PGT projects

Data-centric AI explainability #1

Research around Explainable AI (XAI) is interpreted differently depending on the type of model, data, and applications. In general, however, it has been focused primarily on explaining model inference (see eg LIME, occlusion testing for images), with relatively little relevance given to linking the inference to the data used for training.

This is changing, with recent advances in the area of so-called "Data-Centric AI". For example, concepts underpinning data valuation, such as Influence Functions [WFW+20] and more recently AME (Average Marginal Effects) [LLZ+22] help pinpoint specific data points in the training set, which are most responsible for a given inference. Other, relatively older concepts like Explanation Tables [EF+18] have also been "resurrected" with the aim to provide data-centric explanations.

This project involves:


[WFW+20] Wu, Weiyuan, Lampros Flokas, Eugene Wu, and Jiannan Wang. ‘Complaint-Driven Training Data Debugging for Query 2.0’. In Proceedings of the 2020 ACM SIGMOD International Conference on Management of Data, 1317–34, 2020. https://dl.acm.org/doi/abs/10.1145/3318464.3389696.

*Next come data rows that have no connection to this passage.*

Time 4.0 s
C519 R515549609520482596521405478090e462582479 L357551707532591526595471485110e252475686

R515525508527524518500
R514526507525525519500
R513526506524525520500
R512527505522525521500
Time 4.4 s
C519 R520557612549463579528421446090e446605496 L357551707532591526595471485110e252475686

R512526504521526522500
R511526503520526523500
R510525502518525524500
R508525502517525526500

[LLZ+22] Lin, Jinkun, Anqi Zhang, Mathias Lécuyer, Jinyang Li, Aurojit Panda, and Siddhartha Sen. ‘Measuring the Effect of Training Data on Deep Learning Predictions via Randomized Experiments’. In Proceedings of the 39th International Conference on Machine Learning, 13468–504. PMLR, 2022. https://proceedings.mlr.press/v162/lin22h.html.

[EF+18] El Gebaly, Kareem, Guoyao Feng, Lukasz Golab, Flip Korn, and Divesh Srivastava. ‘Explanation Tables’. Sat 5 (2018): 14.

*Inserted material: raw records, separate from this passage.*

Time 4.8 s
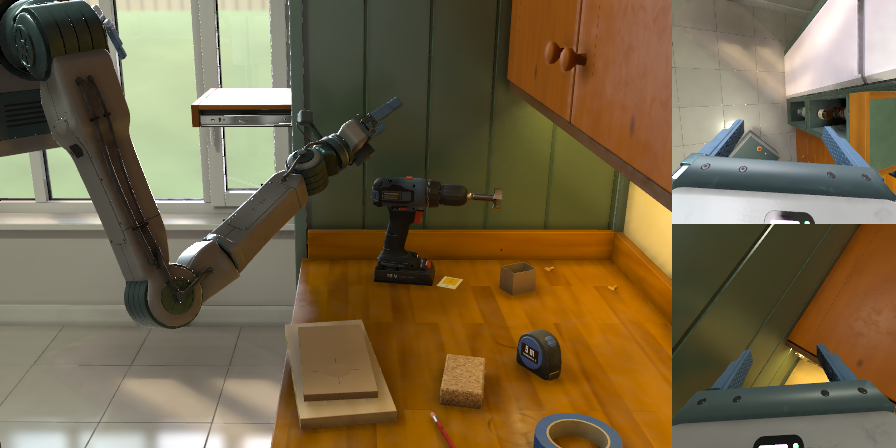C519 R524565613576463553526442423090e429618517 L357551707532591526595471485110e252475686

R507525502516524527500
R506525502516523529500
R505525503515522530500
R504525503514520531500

Data-centric AI explainability #2 One of the core ideas behind "data-centric AI" is that producing successful and practically viable AI models requires a balanced effort between optimising the model itself (the combination of its architecture and hyper-parameters) and improving the training sets used to train the model.  This places a new focus on interventions on the data that are eventually shaped into a training set, including for instance data cleaning, pruning, bias reduction, alterations designed to promote fairness, and more. As these interventions are designed to have an effect on the model and its inferencing properties, it is important that they are accounted for in the context of end-to-end explanations.

This project addresses the question of how to automatically generate explanations that (1) justify specific data interventions (eg "imputation was performed on these variables based on a missingness analysis tha revealed [...]"), (2) describe their nature ("missing data on Y  was imputed using a regression model that used variables X1... Xn, because [...]") and (3)  describe their effect ("z% of the values in X have been imputed, and the imputation  modified the distribution of X, reducing its variance [...]").

As you can see from this relatively simple example, automatically "filling the gaps"  requires a combination of elements, from a recording of the actual data transformations, to conscious targeting of the explanation to recipients with diverse roles, competence, perspectives...(data scientists vs users vs regulators...).  For example, should these explanations be provided in natural language form, would they be generated from some encoding of observed data transformations, and how would those differ for different roles? Are generative LLMs appropriate for addressing these questions?

This is a big, unsolved problem, despite numerous explainability features being available in the XAI space. The project will take initial steps, starting by identifying exemplar case studies from which we can start to better understand the problem, and using them to propose and experiment with technical approaches that might work in simple cases.

AI to support Social Work and Social Care staff for reflective supervision.

Background. Social work organisations have a duty of care to their employees and the citizens they support. Providing high quality supervision can help organisations to meet this duty, by ensuring that their staff are skilled, knowledgeable, clear about their job roles, and offered practical assistance from a supervisor in the form of job-related advice and emotional support. Reflective supervision is widely accepted, by professionals and academics alike, as being a necessary component of safe social work practice and efforts which seek to support organisations to provide reflective supervision to the workforce are of central importance to the profession. However, in reality it can be difficult for supervision to provide a sufficiently reflective space to support social workers to develop their practice. 

 

Project. The project aims to develop a proof-of-concept AI tool to support reflective supervision in social work and social care practice. This will most likely be based on LLM technology, thus the project will have to identify (1) a set of target tasks that are appropriate for the context, (2) a model architecture that can be trained / tuned for the tasks, and (3) suitable input datasets for pre-training and/or fine-tuning, drawing primarily from large corpora of publications in the social work scholarly space (Open Access). The project hopes to reach a stage where meaningful chatbot style interactions can be generated, from which we can derive a qualitative assessment of the model's suitability for the target tasks.